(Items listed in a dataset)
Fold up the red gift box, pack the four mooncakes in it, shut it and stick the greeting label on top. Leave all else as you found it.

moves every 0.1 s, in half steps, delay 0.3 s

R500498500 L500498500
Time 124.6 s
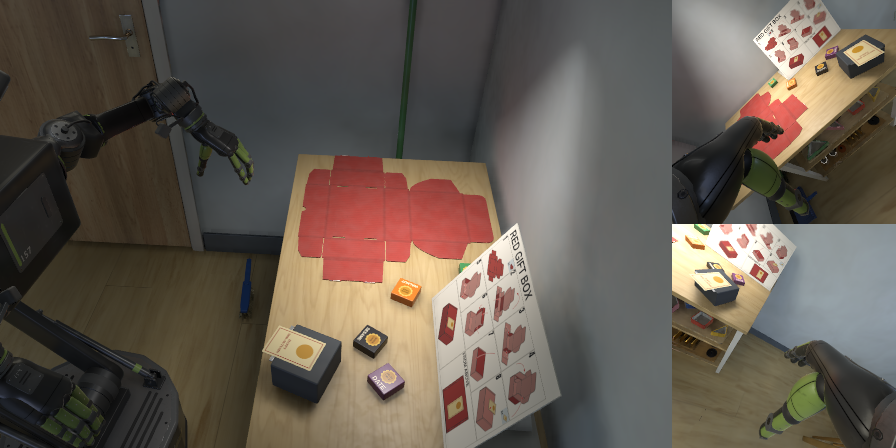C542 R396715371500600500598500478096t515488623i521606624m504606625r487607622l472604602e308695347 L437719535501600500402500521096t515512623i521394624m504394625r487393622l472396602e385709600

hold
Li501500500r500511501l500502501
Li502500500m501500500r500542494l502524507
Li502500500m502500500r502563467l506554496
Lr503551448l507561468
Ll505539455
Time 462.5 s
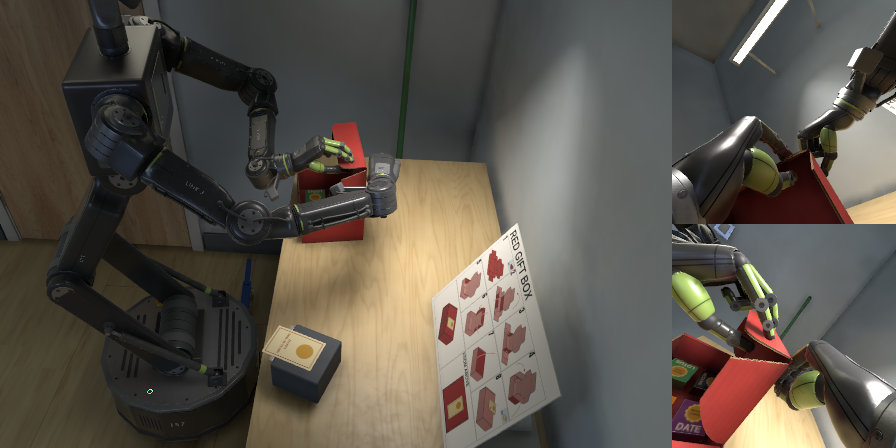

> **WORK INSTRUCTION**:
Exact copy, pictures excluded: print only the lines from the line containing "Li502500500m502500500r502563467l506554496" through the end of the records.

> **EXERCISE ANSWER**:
Li502500500m502500500r502563467l506554496
Lr503551448l507561468
Ll505539455
Time 462.5 s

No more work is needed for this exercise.